The second problem is that neural nets can't remember anything. Even if at one instant, the net sees the car, it must remember the pattern for the car at subsequent steps. This requires crazy "resonant circuits" which store the computational data. The resonant circuits means that the neurons excite other neurons and so on, in a loop, which stays active when you turn off the stimulus.
The loop idea leads to a serious problem--- neural nets with loops, as they are usually made, are unstable either to runaway activity, or to shutting off. If you activate neurons, and these activate others, the stable state is that all the neurons are either turned on or turned off. In order to get over this, you need a global control on neuron activity, which restricts the number which are turned on, and this global control is difficult to imagine.

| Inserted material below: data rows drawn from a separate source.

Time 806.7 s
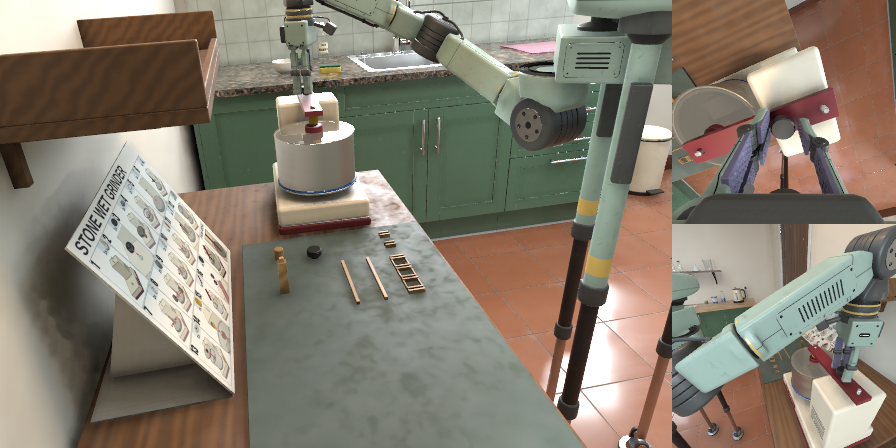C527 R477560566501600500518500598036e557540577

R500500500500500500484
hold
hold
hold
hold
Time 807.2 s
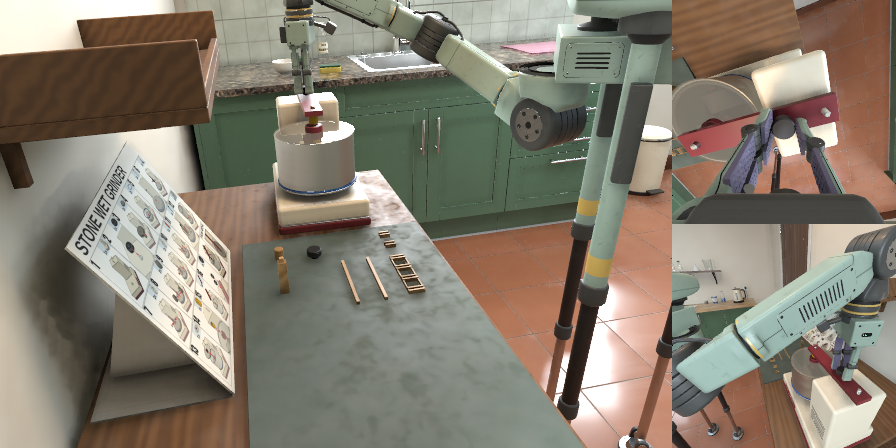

In order to get around this, artificial neural nets just forbid loops. They make layers, where each neuron tells the next layer what to do. These layers are also observed in visual cortex, and they exist, but they are clearly impossible for storing memories. This only works for a quick run-through-once neural computation from input to output, not for steady-state thinking in closed loop.
The instability problem has not been satisfactorily addressed, although it is theoretically possible to do so. You can make complicated sum-rules for total firing, and try to get the computation to proceed naturally with these sum rules. But here, it is next to impossible to imagine how these resonant circuits recall distant memories, or do anything more than store the last immediate stimulus for a short time.